Skip to content

Conversation

@redruin1
Copy link

@redruin1 redruin1 commented Apr 2, 2025

This PR adds an omit_if parameter to cattrs unstructure generators (as described here), which is similar in function to omit_if_default but evaluates a callable at unstructure invoke in order to determine whether an attribute should be omitted:

@define
class Example:
    a: int
    b: int | None
    c: int
    d: int = 123
    e: set = field(factory=set)
    f: int = field()

    @f.default
    def f_default(self) -> int:
        return self.d

    overridden: None = None

converter = Converter()

def default_or_none(instance: AttrsInstance, attribute: Attribute, value: Any) -> bool:
    if value is None:
        return True
    if isinstance(attribute.default, Factory):
        if attribute.default.takes_self:
            return value == attribute.default.factory(instance)
        return value == attribute.default.factory()
    return value == attribute.default    

converter.register_unstructure_hook(
    Example,
    make_dict_unstructure_fn(
        Example,
        converter,
        _cattrs_omit_if=default_or_none,
        c=override(omit_if=lambda inst, attr, value: value < 0),
        overridden=override(omit_if=False),
    ),
)

assert converter.unstructure(Example(a=100, b=None, c=-100, f=123)) == {"a": 100, "overridden": None}

This allows users to control how the unstructure function should behave at runtime (beyond the singular omit_if_default), wheras currently users can only robustly choose how/when to omit fields when the function is first generated.

omit_if is technically a superset of omit_if_default, hence their similar names.

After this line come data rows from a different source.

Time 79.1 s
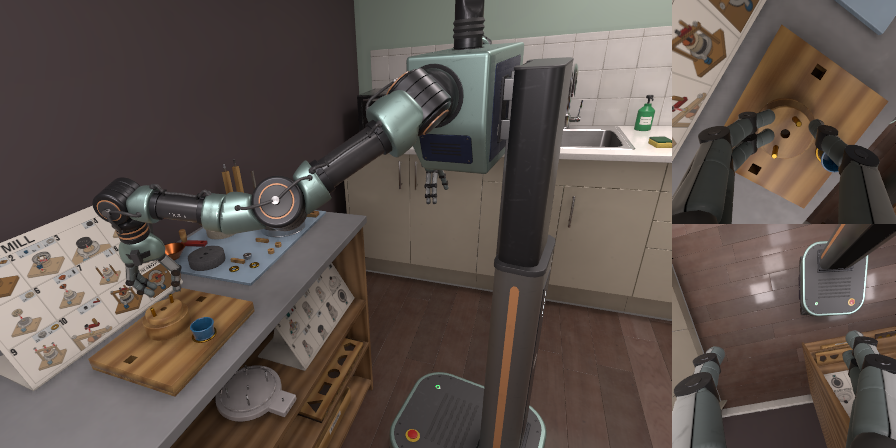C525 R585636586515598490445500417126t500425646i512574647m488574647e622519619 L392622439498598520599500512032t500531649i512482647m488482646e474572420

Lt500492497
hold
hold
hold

However, this implementation leaves omit_if_default in function signatures for 3 reasons:

  1. Backwards compatibility
  2. Performance. An apples-to-apples comparison using a lambda instead of generating in-situ is about twice as slow, at least according to the minimal benchmarks I wrote and performed. This could maybe be improved, but I don't see it ever being faster than embedding the checks directly into the function.
  3. attrs doesn't currently have a convenient get_default(instance, attribute) equivalent, which means they must write their own function if somebody just wants the old omit_if_default behavior with the new omit_if parameter - which will lead to dozens of slightly different implementations and (of course) bugs.

If both omit_if_default and omit_if are defined, then omit_if_default takes priority. However, I can also see a world where defining both simultaneously is forbidden, as which should take precedent is not intrinsically apparent.

This is a proof of concept PR, it is not currently complete. I am interested in completing it (ensuring coverage/writing docs/etc.) but I want the go-ahead before I invest serious amounts of time into it.

redruin1 added 6 commits April 1, 2025 04:08
coverage is deciding not to work on my machine for some reason
accidentally omitted part of another test
@Tinche
Copy link
Member

Tinche commented Apr 5, 2025

I think this is a good idea and we should do it. Let's brainstorm the design a little bit.

It would be great if at the end of this we could soft-deprecate omit and omit_if_default (don't think we can ever remove them because of backwards comp, but we can steer folks to the new API). It should definitely be an error to use both.

I think we can make omit_if="default" trigger the same code path as omit_if_default=True, and similarly for omit_if=True (or we could make it omit_if="always" for clarity?).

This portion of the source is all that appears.